3.3 LRT: A Rigorous Lagrangian Computation Algorithm

We now present a complete description of our algorithm. In the next section we prove its correctness. First let us comment on how in practice we compute a representable enclosure for the gradients (11).

  • First, given an initial ball \(B_{M_0}(x_0,\delta _0)\) we compute its representable over-approximation, i.e., a product of intervals (a box in canonical coordinates \([X]\subset \mathbb {R}^n\)), such that \( B_{M_0}(x_0,\delta _0) \subset [X] \).

  • Next, using the \(C^1\)-CAPD algorithm [32, 33] all trajectories initiating in [X] are rigorously propagated forward in time, in order to compute a conservative enclosure for \( \left\{ D_x\phi _{t_0}^{t_1}(\xi )|\ \xi \in [X]\right\} , \) the gradients.

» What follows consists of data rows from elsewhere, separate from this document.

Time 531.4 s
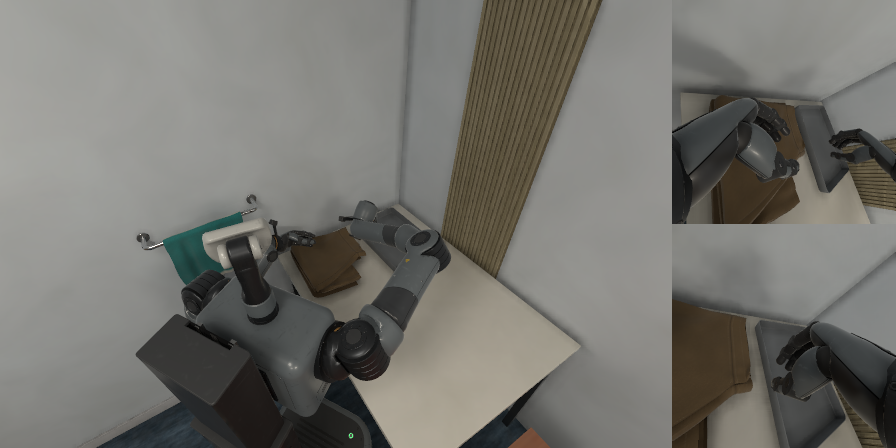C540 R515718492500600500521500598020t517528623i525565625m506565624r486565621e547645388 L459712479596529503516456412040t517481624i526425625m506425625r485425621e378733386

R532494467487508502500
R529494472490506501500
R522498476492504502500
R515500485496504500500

We use the notation \( [D_x\phi _{t_0}^{t_1}([X])] \subset \mathbb {R}^{n\times n}, \) to denote a representable enclosure (an interval matrix) for the set of gradients \( \left\{ D_x\phi _{t_0}^{t_1}(\xi )|\ \xi \in [X]\right\} . \)

The norm of an interval vector \(\Vert [x]\Vert \) is defined as the supremum of the norms of all vectors within the bounds [x]. For an interval set \([x]\subset \mathbb {R}^n\) we denote by \(\mathbb {R}^n\supset B_{M}([x], r):= \bigcup _{x\in [x]}{B_M(x, r)}\), the union of the balls in M-norm of radius r having the center in [x]. Each product of two interval matrices is overestimated by using the interval-arithmetic operations.

Definition 5

We will call the rigorous tool the \(C^1\)-CAPD algorithm, which is currently used to generate conservative enclosures for the gradient in the LRT.

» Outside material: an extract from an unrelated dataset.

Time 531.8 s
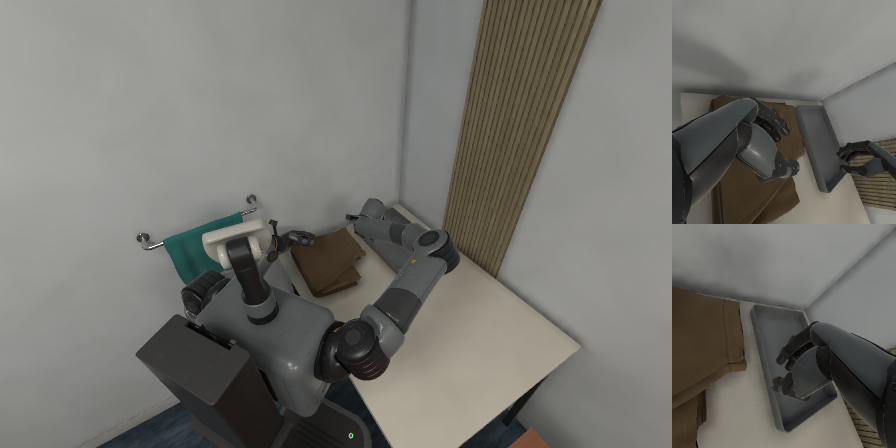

The output of the LRT are discrete-time reachtube over-approximation cross-sections \(\{t_0,t_1,\dots ,t_k\}\), \(t_k\,{=}\,t_0\,{+}\,kT\), i.e., reachtube over-approximations \(B_{M_j}(x_j, \delta _j)\) of the flow induced by (1) at time \(t_j\). We note that the algorithm can be easily modified to provide a validated bounds for the finite-time Laypunov exponent. We use the discrete-time output for the sake of comparison. However, as a byproduct, a continuous reachtube over-approximation is obtained by means of rough enclosures (Fig. 2) produced by the rigorous tool used and by applying Theorem 2. The implementation details of the algorithm can be found in Sect. 4.

Fig. 2.
figure 2

Fine bounds provided at equally spaced time steps (colored), and coarse bounds provided for the intermediate times by the rough enclosure (dotted boxes). (Color figure online)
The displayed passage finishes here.